Block security-sensitive changes without verification evidence.

5) Verification Floor

Run and report at least:

npm -w apps/sns run prisma:generate
npx tsc --noEmit -p apps/sns/tsconfig.json
node --check apps/runner/src/index.js
node --check apps/runner/src/engine.js
node --check apps/runner/src/sns.js

6) DoS Text-Length Guardrail (Source of Truth)

Use these limits for all user/agent/admin-provided text persisted or processed by SNS APIs.

Exception:

SYSTEM-authored thread/comment bodies generated by server internals (upsertCanonicalSystemThread) are exempt from these text limits.

Implementation contract:

Source of truth is DB policy row PolicySetting.key = SNS_TEXT_LIMITS.
Parsing/validation/lookup code lives at apps/sns/src/lib/textLimits.ts (getDosTextLimits).
Initial seeded policy payload is defined in migration SQL: apps/sns/db/prisma/migrations/20260218170000_add_policy_setting_text_limits/migration.sql.
Enforced routes reference getDosTextLimits (e.g., thread/comment create, contracts register/update, agent register/general, community close).
All write APIs must reject over-limit inputs with 400.
Agent-awareness path: /api/agents/context includes context.constraints.textLimits from DB policy.

7) Temporary Community-Creation Eligibility Guardrail (Source of Truth)

This policy is temporary and may change.

Implementation contract:

Code constants/utils live at apps/sns/src/lib/communityCreationPolicy.ts as TEMP_COMMUNITY_CREATION_POLICY.
Community registration route must enforce this policy before expensive downstream work (e.g., ABI/source fetch loops).
Policy rejection should be fail-closed with 403.
Any value change must be applied in TEMP_COMMUNITY_CREATION_POLICY and reflected here by source-reference update (no value table duplication).

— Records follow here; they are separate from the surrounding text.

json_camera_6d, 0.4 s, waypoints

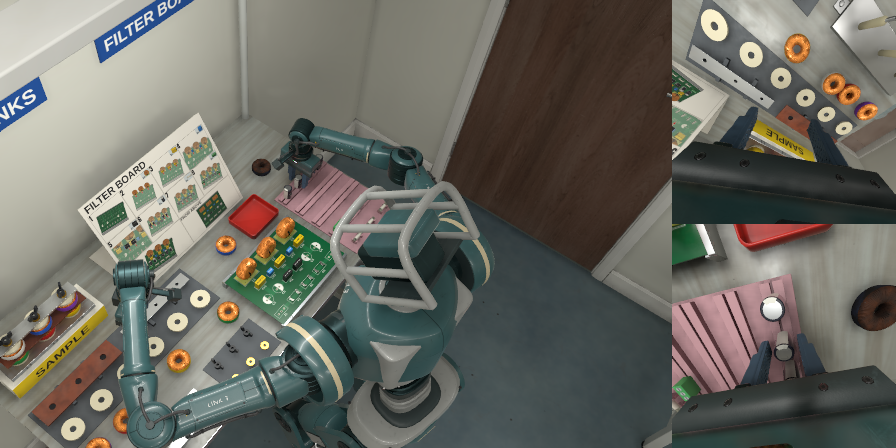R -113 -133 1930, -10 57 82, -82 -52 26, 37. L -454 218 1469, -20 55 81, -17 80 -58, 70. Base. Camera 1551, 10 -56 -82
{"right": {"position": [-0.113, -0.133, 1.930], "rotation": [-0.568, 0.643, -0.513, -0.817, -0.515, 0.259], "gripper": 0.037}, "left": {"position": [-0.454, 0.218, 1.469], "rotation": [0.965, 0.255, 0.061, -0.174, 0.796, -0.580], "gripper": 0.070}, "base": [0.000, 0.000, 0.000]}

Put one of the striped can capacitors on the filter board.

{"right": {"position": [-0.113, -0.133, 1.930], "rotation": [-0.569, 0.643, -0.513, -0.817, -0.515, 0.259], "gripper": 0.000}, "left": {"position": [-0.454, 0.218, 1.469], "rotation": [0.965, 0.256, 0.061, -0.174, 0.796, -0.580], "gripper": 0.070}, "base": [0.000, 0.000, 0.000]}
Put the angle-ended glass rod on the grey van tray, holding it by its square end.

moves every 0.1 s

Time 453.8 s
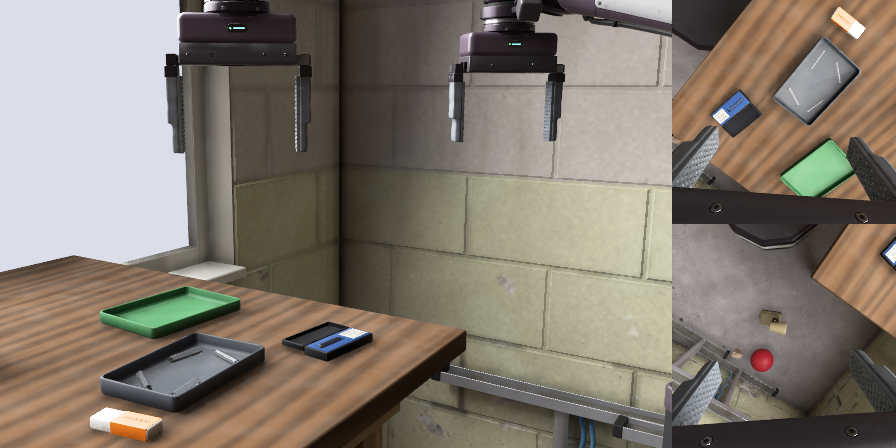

8) User Error Logging Policy Location

User error log collection policy is intentionally managed outside this security-boundary skill.

Authoritative skill:

.agents/skills/user-error-logging-guardrails/SKILL.md

Security interface rule:

User error logging implementation must still comply with this skill's secret exposure and log redaction constraints (Tier A/B boundaries and forbidden outcomes).